I don't feel like such lists are useful. This is not a vote and at least I don't want that someone add my name on list based on how he/she see my opinion. That's why I took off my name from there. Stryn (talk) 20:42, 28 August 2019 (UTC)

Yeah, that's not usually how RFC's work. Normally people add themselves. I think others have objected to being spoken for as well. SQLQuery me! 16:04, 29 August 2019 (UTC)
I never said this list would be the final decider in whether or not it passes. it's just a proof of concept, a visual representation of who thinks what, and to show to those who act like people enjoy this idea. And i'm sorry if you felt like i was trying to speak for you, when prepopulating the list from discussion i left out a lot of editors who i wasn't entirely sure what they thought. if you want to remove your name i won't be offended but i also don't see the harm in keeping it. Computer Fizz (talk) 23:26, 29 August 2019 (UTC)
I haven't checked every name in the list, but a quick scan of this page for the exchange between 87.212.10.251 and 24.151.50.175 suggests this list is going to be highly dubious. Let's put it another way Computer Fizz. Do you oppose improvements to anti-vandalism tools if it resulted in increased privacy? It's fine to suggest that you've explored all the options and have ruled out any alternatives to publicly displaying IP addresses. But I don't think that's really the case for the majority here. Not wanting change is an understandable reaction, but at this point we don't even know what the proposed change is going to be, so opposing it without fully understanding all the implications doesn't really make much sense. -- zzuuzz (talk) 23:57, 29 August 2019 (UTC)

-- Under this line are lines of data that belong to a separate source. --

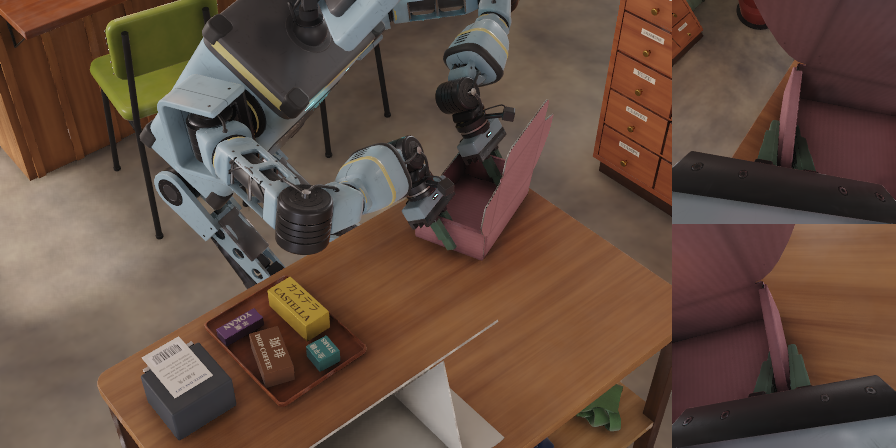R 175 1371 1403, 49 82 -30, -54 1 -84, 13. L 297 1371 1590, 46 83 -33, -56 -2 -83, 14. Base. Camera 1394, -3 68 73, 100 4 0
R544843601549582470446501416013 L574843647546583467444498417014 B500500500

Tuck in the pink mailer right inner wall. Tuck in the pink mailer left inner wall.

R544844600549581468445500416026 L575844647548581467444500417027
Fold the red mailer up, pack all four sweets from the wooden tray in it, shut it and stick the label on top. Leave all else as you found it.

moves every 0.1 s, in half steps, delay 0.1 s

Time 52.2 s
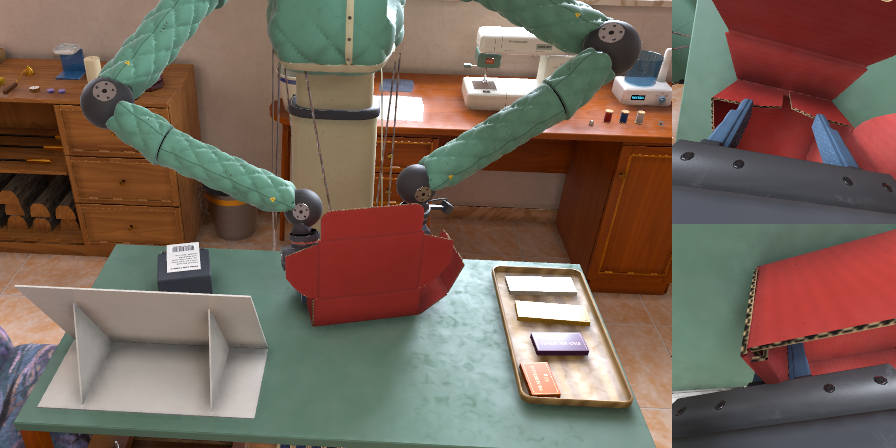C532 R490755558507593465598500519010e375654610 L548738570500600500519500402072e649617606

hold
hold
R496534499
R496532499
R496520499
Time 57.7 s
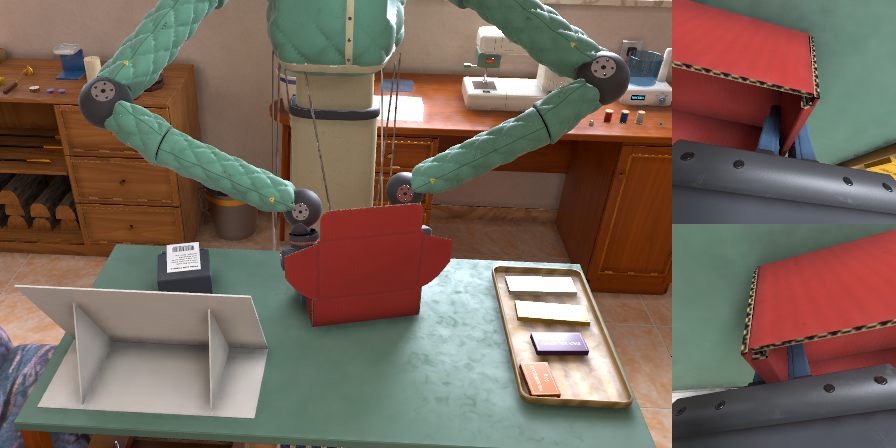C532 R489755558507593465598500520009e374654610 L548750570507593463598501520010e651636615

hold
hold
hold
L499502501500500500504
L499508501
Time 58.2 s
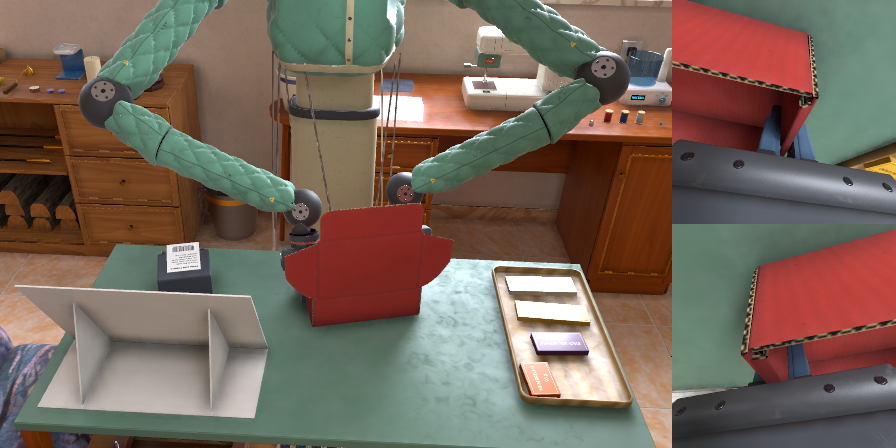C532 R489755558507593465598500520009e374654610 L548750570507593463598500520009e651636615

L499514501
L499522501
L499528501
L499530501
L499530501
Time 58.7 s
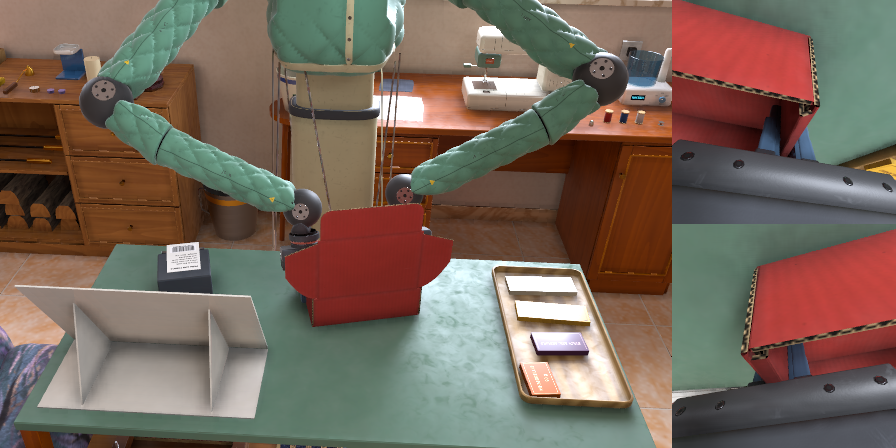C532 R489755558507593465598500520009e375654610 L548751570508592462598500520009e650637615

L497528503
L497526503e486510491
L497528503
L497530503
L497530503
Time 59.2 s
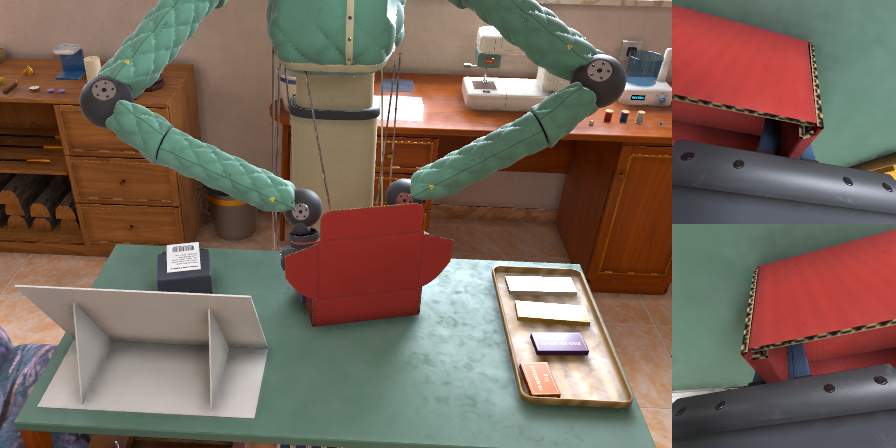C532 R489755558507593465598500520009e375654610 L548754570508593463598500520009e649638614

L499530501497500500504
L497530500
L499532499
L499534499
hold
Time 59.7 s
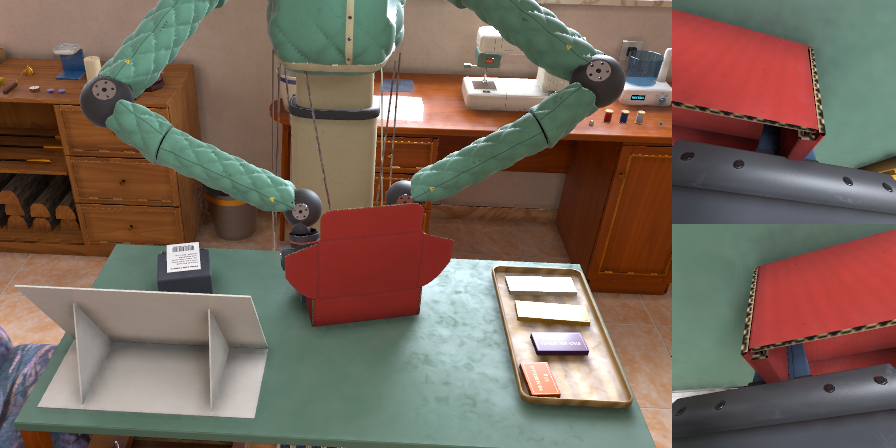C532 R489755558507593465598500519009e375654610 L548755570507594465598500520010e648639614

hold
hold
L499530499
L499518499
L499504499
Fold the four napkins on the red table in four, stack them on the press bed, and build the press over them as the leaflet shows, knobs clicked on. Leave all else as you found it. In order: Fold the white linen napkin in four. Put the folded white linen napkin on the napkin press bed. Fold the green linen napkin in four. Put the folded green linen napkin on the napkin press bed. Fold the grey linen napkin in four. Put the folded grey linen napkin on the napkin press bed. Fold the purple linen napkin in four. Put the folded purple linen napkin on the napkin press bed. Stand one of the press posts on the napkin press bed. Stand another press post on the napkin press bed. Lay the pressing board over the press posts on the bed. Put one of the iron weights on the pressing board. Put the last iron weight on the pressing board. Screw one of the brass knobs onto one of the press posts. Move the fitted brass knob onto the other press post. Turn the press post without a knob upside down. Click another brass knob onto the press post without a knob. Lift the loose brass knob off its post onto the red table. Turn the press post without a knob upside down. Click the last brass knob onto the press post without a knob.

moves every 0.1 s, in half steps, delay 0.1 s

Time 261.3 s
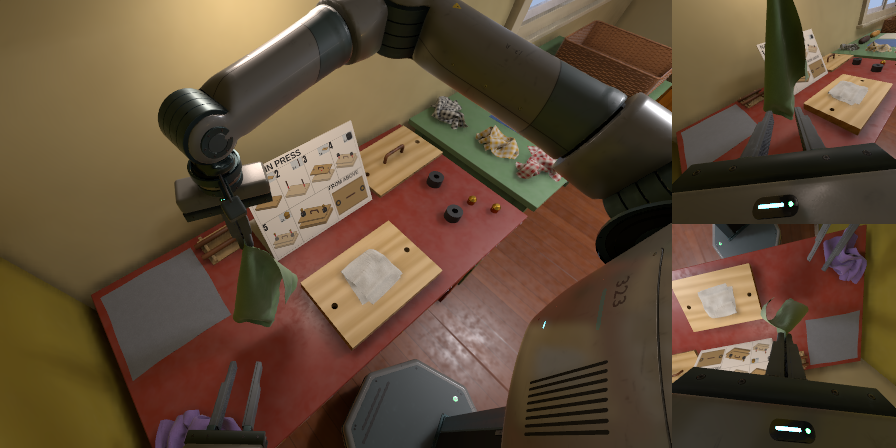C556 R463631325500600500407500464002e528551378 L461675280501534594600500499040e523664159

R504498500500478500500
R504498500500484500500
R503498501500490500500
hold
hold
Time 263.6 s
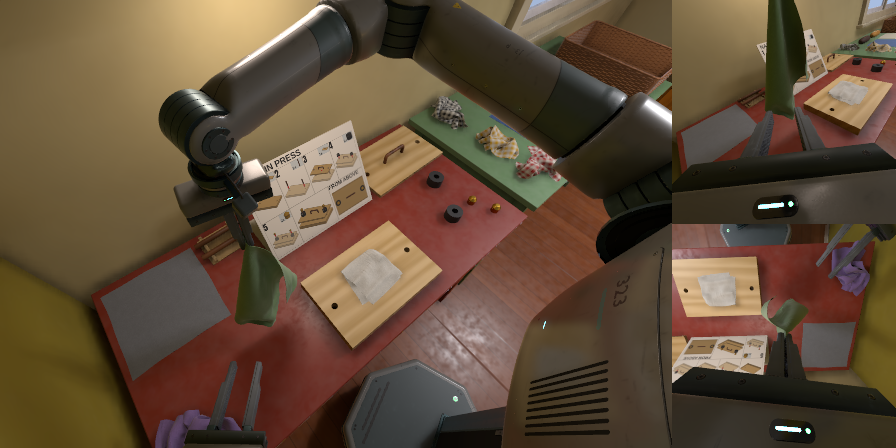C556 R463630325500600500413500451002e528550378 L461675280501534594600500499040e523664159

My proposed change is to require people to create an account. The only real downside is that those ips that just make like one or two edits like fixing a typo then disappear forever probably won't wanna do that and it'll just go unfixed. That said, i still think it's miles better than the current proposal. Computer Fizz (talk) 08:02, 22 September 2019 (UTC)
  • @NKohli (WMF), CLo (WMF), DannyH (WMF), and Johan (WMF): In light of the extremely strong consensus in opposition to this proposal, why hasn't it been officially shelved? If the legal team has concerns about exposed IP addresses, then the simple solution is to just require registration to edit everywhere. If you truly do intend to make our lives easier than harder, then I would not advise moving forward with a proposal with less than a 5% approval rate.--Jasper Deng (talk) 23:51, 1 June 2020 (UTC)
Jasper Deng: As you indicate, we're not doing this because we think it's a terrific idea to spend our resources on doing something that significant parts of our community think is going to cause problems for ability to fight vandalism, but because of changing norms around what we can do with IPs. We've been having a number of conversations in other languages than English and will report them here as soon as possible, at least one Wikipedia community that has discussed this actively want IPs to be masked, some are torn, some think it's not an issue. We'll get back to this, and do a proper update as soon as we have managed to get things together, but I just briefly wanted to comment on the underlying assumption that it would be easy and uncontroversial to simply disallow IP editing. My home wiki, for example, has explicitly discussed and rejected requiring registration in the light of IP masking, and would be angry and upset if the WMF decided to take that route for the Wikimedia communities in general. /Johan (WMF) (talk) 01:02, 2 June 2020 (UTC)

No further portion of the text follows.